Credit sales are common in modern business life and the Court of Appeal might have opened up Pandora’s Box if they had undermined the right to claim payment under similar contracts involving a credit sale. In addition, the bunker stem involved three sub-suppliers and in total four contracts, and the Court of Appeal was charged to decide a specific, preliminary issue pertaining to only one of the contracts involved.

A long way to go

It should be noted that that decision by the Court of Appeal is not the end of the Res Cogitans case. It was essentially only the “SOGA argument” that was on appeal. The case is expected to be referred back to the arbitration tribunal where the parties are at liberty to elaborate on other arguments, inviting the arbitrators to adopt a more holistic approach taking the practical consequences of the duplicate claims into consideration. In addition, the “SOGA argument” may be appealed to the Supreme Court.

Hence, there is long way to final determination of the Res Cogitans and the important points of principle involved. In the interim, owners and charterers are regretfully left to fight off duplicate claims in the best way they can using whatever remedies there are at hand, such as making deposits in courts and commencing interpleader action

The situation is very unsatisfactory since such remedies have proven to be very expensive and not providing full protection; the prospects to pursue claims vary in the world’s jurisdictions and a decision in one country may not be recognized in other countries. In addition, facts and contract terms may materially differ, rendering a decision in one case inapplicable to other OW Bunker cases.  

The contractual chain

It is easy to solely blame OW Bunker and ING Bank for all the problems caused to owners and charterers receiving duplicate claims. However, from the perspective of the innocent owner or charterer, the problem actually manifests itself when a different party not being the contractual counterparty – the physical supplier – pursues a claim against the vessel despite the fact that the contractual supplier has been paid. 

Admittedly, the ancient right for a bunker supplier to have a lien in the vessel for unpaid bunkers may not sit very well with an arrangement involving an intermediary since, as the Court of Appeal has suggested, owners’ obligation to pay the intermediary is absolute. 

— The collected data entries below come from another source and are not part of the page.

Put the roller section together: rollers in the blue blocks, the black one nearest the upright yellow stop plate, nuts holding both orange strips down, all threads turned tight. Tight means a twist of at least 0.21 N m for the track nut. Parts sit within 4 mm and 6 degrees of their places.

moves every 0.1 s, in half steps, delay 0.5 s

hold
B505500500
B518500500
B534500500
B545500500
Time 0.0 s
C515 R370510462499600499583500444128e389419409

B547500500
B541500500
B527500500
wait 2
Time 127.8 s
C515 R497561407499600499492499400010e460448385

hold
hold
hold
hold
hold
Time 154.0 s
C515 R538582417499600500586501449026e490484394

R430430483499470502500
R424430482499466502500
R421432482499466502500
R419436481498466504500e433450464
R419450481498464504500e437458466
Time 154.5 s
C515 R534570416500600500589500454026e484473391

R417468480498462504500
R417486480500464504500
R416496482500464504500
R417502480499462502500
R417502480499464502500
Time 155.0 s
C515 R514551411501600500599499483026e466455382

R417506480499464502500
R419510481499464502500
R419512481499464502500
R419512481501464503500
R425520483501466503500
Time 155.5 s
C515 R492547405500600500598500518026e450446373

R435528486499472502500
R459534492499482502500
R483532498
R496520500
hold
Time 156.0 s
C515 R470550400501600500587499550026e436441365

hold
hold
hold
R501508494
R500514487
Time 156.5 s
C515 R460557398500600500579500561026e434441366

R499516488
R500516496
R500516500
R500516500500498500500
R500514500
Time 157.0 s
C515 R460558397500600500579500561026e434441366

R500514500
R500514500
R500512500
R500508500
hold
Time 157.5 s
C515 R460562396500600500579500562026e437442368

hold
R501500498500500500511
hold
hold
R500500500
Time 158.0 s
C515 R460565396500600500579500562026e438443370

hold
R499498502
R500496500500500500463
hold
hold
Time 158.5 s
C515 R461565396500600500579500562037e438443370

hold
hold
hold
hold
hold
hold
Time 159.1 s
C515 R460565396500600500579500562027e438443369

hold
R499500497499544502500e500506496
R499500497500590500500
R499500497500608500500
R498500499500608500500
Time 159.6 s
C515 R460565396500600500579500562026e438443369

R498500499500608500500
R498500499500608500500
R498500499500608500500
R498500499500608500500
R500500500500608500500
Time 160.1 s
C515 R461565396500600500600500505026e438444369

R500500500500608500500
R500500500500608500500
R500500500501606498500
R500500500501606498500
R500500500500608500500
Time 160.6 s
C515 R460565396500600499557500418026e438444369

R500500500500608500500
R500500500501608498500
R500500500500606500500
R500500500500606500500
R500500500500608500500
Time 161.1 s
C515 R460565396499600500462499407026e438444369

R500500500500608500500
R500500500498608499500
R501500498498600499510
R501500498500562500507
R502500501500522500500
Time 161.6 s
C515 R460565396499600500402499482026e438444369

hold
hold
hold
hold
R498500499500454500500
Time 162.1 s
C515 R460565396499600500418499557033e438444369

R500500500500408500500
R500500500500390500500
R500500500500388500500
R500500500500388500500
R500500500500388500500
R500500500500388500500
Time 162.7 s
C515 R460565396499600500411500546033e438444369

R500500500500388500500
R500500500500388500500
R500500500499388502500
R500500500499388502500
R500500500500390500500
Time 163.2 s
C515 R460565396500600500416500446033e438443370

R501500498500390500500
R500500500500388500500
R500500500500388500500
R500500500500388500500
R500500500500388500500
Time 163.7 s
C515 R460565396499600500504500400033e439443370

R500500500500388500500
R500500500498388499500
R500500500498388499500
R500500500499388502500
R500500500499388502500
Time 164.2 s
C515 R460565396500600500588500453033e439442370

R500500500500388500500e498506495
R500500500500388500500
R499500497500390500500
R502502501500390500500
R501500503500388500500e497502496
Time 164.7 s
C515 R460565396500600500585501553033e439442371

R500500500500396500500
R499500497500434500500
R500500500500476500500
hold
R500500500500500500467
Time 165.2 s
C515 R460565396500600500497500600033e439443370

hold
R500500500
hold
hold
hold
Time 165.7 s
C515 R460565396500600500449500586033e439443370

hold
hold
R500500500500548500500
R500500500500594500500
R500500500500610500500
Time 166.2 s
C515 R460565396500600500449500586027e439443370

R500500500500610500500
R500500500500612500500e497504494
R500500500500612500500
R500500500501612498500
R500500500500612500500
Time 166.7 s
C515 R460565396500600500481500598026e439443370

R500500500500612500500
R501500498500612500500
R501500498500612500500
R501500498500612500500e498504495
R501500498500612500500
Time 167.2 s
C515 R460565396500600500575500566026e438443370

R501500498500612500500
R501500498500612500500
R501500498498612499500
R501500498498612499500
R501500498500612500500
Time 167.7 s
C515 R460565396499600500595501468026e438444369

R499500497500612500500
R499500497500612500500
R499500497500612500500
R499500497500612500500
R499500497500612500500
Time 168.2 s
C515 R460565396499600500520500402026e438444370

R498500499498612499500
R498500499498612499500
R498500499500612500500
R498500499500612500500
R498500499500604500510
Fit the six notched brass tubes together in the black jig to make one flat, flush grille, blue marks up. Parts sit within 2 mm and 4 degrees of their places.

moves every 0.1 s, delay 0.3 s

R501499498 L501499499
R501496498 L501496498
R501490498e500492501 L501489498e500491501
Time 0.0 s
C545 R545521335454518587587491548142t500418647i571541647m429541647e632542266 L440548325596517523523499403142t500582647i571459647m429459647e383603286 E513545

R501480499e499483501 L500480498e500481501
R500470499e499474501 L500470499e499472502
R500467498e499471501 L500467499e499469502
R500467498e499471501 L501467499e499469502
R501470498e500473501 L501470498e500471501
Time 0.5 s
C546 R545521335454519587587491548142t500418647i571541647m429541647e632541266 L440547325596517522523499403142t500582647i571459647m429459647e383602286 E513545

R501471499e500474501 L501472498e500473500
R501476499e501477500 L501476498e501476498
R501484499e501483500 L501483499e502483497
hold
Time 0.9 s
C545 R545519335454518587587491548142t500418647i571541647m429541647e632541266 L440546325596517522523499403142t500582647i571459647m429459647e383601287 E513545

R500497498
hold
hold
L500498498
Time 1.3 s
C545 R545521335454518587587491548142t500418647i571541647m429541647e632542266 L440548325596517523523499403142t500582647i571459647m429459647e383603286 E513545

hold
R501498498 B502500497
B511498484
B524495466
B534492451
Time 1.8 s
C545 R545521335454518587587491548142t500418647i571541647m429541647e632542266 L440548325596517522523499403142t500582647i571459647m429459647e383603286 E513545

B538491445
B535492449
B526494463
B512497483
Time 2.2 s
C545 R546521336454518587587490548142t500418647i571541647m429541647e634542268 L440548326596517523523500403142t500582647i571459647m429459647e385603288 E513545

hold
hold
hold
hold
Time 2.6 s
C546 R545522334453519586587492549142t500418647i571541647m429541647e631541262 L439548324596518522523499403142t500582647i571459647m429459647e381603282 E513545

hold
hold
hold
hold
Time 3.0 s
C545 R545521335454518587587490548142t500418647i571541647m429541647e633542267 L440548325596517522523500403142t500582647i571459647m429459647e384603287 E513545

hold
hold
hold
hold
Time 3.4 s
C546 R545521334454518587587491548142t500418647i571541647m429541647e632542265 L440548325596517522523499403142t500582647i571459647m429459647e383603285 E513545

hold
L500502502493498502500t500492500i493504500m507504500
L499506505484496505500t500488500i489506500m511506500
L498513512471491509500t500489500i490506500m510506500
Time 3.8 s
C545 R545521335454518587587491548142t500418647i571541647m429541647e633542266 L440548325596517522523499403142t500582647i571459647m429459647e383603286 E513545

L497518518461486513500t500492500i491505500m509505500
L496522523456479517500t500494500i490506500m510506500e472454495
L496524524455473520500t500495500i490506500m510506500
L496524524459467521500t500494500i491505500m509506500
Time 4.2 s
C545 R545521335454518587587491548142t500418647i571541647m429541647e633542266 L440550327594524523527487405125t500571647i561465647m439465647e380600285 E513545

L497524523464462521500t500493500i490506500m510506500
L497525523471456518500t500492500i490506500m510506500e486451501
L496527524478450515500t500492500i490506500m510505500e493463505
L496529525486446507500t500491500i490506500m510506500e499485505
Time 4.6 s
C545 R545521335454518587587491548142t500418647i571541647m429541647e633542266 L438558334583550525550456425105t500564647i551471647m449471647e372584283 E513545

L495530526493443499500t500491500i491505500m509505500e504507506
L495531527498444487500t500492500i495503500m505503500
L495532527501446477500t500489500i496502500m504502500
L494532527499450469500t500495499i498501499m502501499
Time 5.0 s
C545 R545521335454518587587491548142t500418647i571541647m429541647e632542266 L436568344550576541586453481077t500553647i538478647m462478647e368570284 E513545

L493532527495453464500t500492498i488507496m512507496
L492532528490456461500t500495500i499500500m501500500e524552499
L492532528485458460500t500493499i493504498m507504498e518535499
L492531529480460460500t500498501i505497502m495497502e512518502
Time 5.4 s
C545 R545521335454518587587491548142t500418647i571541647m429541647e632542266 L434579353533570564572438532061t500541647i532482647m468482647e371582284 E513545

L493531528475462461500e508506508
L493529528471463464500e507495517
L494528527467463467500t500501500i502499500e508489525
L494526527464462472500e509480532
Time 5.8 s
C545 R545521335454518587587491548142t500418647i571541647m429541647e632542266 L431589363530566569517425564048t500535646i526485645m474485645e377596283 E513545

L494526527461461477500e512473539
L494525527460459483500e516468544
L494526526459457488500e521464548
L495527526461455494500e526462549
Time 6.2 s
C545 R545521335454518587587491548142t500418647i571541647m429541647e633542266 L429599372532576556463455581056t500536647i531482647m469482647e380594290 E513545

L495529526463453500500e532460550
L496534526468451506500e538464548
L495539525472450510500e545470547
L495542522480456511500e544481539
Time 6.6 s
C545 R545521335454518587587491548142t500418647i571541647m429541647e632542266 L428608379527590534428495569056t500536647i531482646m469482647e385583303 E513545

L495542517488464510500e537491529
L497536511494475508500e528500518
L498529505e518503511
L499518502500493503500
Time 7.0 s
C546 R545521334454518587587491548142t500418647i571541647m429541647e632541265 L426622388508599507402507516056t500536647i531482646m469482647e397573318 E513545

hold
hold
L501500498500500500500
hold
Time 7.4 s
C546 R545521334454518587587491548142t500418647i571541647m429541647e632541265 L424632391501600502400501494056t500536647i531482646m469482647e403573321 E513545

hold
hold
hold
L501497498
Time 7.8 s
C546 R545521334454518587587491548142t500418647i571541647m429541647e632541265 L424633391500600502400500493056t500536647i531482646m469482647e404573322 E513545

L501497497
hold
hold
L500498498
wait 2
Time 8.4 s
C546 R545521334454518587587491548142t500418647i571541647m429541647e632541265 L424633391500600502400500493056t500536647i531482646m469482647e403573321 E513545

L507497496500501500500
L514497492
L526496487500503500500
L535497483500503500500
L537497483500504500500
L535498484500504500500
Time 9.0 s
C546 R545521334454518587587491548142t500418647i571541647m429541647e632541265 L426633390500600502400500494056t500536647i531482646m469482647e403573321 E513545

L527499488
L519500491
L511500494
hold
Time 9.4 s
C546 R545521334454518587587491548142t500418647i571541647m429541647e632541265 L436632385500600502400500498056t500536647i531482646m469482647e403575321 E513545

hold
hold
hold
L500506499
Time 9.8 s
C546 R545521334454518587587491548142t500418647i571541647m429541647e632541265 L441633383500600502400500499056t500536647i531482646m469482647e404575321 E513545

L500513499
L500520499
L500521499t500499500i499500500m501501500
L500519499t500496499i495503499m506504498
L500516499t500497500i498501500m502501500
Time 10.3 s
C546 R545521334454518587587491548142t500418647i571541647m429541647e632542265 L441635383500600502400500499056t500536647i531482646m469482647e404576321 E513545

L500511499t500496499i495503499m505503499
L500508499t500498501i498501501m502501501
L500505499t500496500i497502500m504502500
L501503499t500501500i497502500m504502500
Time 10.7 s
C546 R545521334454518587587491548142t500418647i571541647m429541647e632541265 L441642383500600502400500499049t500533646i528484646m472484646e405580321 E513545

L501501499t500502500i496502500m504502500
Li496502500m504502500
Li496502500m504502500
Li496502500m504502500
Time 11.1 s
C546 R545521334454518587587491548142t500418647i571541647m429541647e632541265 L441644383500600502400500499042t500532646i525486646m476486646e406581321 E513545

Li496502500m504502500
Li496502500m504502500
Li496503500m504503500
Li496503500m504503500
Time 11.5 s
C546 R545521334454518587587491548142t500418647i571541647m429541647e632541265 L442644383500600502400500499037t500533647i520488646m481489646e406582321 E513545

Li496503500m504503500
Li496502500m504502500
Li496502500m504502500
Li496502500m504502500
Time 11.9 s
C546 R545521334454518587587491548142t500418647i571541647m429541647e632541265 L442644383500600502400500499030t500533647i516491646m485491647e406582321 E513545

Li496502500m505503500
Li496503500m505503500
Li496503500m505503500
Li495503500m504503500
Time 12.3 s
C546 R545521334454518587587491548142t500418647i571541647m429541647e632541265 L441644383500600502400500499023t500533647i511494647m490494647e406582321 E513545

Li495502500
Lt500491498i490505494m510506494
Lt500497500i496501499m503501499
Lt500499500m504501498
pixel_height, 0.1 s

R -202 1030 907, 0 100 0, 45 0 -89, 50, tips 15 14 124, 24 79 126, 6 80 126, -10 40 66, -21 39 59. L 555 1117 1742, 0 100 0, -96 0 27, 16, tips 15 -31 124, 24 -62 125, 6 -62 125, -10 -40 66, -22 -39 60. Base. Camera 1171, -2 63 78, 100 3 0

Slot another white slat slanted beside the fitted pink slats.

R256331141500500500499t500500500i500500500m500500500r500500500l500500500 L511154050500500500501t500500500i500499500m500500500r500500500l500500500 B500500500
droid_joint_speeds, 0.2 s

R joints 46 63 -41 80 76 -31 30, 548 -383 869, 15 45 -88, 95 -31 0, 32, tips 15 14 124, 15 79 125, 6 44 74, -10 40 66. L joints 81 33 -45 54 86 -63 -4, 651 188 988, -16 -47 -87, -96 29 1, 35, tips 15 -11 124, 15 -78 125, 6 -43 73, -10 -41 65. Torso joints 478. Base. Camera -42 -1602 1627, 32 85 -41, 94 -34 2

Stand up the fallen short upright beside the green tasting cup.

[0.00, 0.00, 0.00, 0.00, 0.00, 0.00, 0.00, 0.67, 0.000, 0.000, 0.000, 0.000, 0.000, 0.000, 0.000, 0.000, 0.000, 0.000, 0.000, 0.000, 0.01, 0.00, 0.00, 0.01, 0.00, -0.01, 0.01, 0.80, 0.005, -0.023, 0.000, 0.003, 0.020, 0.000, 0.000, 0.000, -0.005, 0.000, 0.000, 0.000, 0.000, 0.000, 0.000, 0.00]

After all, the physical supplier has contracted with OW Bunker, and has agreed to receive payment form OW Bunker. If the contractual chain was to be honoured, which would seem reasonable, the physical supplier should submit a claim against OW Bunker’s bankrupt estate to the extent the bunkers are not paid. 

Be that as it may, the Res Cogitans decision – so far – illustrates that there is a fundamental risk for owners and charterers when purchasing bunkers through intermediaries.